Fiona Reynolds visits two National Trust properties on a glorious Indian summer’s day.
On a divine September day, I’m heading for south Warwickshire. This little corner of England, deep in the ancient Forest of Arden, has a surprisingly low profile. The setting for Shakespeare’s As You Like It and still scattered with remnants of ancient woodland, it’s protected by Birmingham’s green belt and is a quiet place full of secrets and surprises.
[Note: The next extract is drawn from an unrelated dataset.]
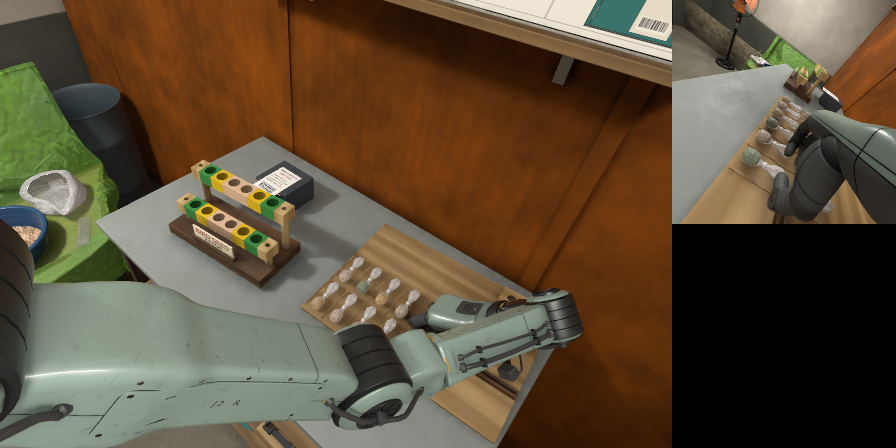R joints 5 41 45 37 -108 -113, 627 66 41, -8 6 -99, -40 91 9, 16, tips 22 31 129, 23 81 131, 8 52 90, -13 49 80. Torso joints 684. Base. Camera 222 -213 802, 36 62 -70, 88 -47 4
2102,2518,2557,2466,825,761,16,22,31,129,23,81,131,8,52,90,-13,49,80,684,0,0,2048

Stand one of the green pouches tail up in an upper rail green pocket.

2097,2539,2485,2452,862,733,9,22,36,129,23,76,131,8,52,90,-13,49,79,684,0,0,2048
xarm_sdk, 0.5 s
Two of those surprises are glorious National Trust manor houses, survivors from another age, and we’re going to walk between them. They still sit in their historic landscapes, but now nestle among their modern equivalents, for this is a place where today’s prosperous Midlanders also like to live.
I meet my friend, who works for the Trust, at Packwood House. I first came here when I was about 10, with my garden-loving grand-father. A tough Northumbrian farmer, he was blown away by the ‘apostle’ yews grouped in the garden like great, green statues and the glorious deep, colour-rich flower borders; 50 years on, they’re as spectacular as ever.
We’re thrilled to see the head gardener, Mick, back from furlough with his small team (there are no volunteers in these Covid-19 days), working hard to ensure the borders’ usual flawless presentation. The pandemic has been simply horrible for the Trust, but Mick and his team exemplify the love and dedication I always associate with its staff.
Packwood House was donated to the Trust in the 1940s by Graham Baron Ash, a Birmingham industrialist whose father bought the house; he set about restoring it to honour its Tudor origins.
It was built in the late 1550s for the Fetherston family, who lived here until the end of the 19th century. It was the Fetherstons who planted the extraordinary yew garden in the 1650s, supposedly to represent the Sermon on the Mount, with 12 ‘apostles’ and four ‘evangelists’ at its heart. It is, quite simply, remarkable.
We leave Packwood by its beautiful tree-lined avenue (also cared for by the Trust), which runs for more than a mile east-north-east. Dappled light and a soft breeze waft us along and we soon reach Uplands Farm, where we zig-zag to join the road that forms the northern border of the Baddesley Clinton estate, the second Trust house on our route. Incidentally, it was the first house to be covered in Country Life’s architectural pages, in 1897.
We cross the Grand Union Canal at Rising Bridge before we turn south along the drive and pass through the romantic parkland strewn with ancient trees. We feel as if we’re stepping back in time — and we are: the parkland and house date from the 13th century, when the land was cleared from the forest.
We graze the edge of the gardens, catching sight of the moated manor house through the trees. It was long in the hands of the Ferrers family and is an intriguing place, with priest holes and hidden passages reflecting the family’s staunch Catholicism throughout the Reformation.
Leaving Baddesley Clinton, we briefly join the Heart of England Way to return to the Grand Union Canal, this time taking to the towpath. It’s still and magical, with a family of swans lazily feeding. Soon, we’re at Kingswood Junction, where the Grand Union meets its branch, the Stratford-upon-Avon Canal. We’re now in a late-18th-century landscape, where we navigate a beautifully constructed series of locks and pools, the towpaths connected by delicate brick bridges, each works of industrial art.
We wend our way through the junction and past the famous Lapworth Locks, a flight of eight narrow (one-barge wide) locks, busy with people enjoying the sunshine or waiting their turn to pass. Reluctantly, beyond Lapworth, we leave the canal to walk north to Packwood House where we say goodbye. We’re refreshed and full of joy, having snatched a last walk of this lovely, if strange summer.